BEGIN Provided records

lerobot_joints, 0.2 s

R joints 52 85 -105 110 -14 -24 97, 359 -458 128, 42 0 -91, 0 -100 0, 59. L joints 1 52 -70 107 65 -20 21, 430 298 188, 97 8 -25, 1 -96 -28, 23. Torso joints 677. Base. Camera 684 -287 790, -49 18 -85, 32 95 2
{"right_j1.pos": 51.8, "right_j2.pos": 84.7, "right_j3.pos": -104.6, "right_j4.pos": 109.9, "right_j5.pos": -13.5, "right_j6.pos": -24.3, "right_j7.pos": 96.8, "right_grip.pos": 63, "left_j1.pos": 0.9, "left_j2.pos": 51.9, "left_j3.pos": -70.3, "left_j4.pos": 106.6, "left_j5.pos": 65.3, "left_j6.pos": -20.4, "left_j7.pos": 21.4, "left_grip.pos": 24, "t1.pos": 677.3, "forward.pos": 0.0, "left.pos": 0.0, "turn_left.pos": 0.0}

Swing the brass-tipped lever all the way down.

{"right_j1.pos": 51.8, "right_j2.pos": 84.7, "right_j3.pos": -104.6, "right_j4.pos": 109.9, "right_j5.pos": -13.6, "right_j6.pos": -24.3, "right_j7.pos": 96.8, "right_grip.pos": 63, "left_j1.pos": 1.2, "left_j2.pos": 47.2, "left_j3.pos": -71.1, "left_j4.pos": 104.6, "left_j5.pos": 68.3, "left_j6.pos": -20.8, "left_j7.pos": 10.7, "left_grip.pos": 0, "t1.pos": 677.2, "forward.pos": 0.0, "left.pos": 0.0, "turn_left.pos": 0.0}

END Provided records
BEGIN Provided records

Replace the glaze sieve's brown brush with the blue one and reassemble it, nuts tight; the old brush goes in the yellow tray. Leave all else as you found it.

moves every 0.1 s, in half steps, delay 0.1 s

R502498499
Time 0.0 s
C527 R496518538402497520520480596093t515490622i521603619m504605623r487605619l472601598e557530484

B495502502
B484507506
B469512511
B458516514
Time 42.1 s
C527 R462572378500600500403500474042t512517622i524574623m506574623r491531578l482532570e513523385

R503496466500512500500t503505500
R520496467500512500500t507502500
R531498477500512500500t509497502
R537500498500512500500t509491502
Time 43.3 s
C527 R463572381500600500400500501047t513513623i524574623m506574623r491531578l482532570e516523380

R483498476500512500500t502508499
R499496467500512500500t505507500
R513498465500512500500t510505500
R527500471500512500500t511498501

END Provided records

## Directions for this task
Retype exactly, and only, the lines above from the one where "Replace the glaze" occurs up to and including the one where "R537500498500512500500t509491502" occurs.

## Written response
Replace the glaze sieve's brown brush with the blue one and reassemble it, nuts tight; the old brush goes in the yellow tray. Leave all else as you found it.

moves every 0.1 s, in half steps, delay 0.1 s

R502498499
Time 0.0 s
C527 R496518538402497520520480596093t515490622i521603619m504605623r487605619l472601598e557530484

B495502502
B484507506
B469512511
B458516514
Time 42.1 s
C527 R462572378500600500403500474042t512517622i524574623m506574623r491531578l482532570e513523385

R503496466500512500500t503505500
R520496467500512500500t507502500
R531498477500512500500t509497502
R537500498500512500500t509491502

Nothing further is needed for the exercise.